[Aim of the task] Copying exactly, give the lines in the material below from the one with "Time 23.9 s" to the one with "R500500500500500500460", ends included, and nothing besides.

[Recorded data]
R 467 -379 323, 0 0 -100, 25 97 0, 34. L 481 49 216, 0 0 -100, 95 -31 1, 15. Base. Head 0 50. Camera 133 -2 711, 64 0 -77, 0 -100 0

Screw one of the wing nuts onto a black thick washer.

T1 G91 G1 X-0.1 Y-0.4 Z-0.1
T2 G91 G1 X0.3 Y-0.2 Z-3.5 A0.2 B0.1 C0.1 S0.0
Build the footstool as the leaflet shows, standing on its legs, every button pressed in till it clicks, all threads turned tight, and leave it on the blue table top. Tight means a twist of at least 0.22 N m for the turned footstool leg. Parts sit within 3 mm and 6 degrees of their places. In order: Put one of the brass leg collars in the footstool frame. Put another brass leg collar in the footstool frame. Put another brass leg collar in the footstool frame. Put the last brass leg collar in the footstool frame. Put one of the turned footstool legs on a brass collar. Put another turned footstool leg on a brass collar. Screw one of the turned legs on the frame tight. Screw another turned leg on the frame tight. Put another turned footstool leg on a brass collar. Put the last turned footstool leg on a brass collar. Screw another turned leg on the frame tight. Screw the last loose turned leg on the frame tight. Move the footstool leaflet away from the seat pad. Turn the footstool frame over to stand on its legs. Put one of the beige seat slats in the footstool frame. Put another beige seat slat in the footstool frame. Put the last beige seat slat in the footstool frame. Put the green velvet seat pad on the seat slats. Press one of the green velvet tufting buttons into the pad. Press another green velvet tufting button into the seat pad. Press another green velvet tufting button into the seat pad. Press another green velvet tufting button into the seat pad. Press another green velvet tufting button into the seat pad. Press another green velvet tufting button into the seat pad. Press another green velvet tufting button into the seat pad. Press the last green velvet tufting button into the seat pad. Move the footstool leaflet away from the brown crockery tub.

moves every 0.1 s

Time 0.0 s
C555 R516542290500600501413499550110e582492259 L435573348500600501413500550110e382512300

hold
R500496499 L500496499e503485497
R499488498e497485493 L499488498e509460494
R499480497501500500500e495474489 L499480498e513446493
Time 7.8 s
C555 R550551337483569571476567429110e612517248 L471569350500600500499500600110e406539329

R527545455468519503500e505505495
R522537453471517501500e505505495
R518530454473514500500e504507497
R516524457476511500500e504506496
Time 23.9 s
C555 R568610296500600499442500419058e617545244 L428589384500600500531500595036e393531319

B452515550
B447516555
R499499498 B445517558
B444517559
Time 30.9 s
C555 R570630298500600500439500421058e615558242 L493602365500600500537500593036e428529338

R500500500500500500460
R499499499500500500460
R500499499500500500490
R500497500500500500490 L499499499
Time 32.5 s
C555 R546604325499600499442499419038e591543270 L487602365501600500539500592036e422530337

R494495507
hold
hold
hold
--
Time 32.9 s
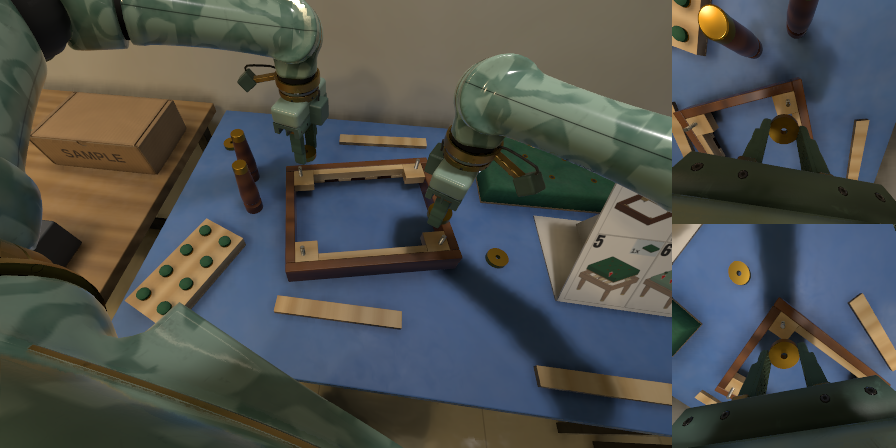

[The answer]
Time 23.9 s
C555 R568610296500600499442500419058e617545244 L428589384500600500531500595036e393531319

B452515550
B447516555
R499499498 B445517558
B444517559
Time 30.9 s
C555 R570630298500600500439500421058e615558242 L493602365500600500537500593036e428529338

R500500500500500500460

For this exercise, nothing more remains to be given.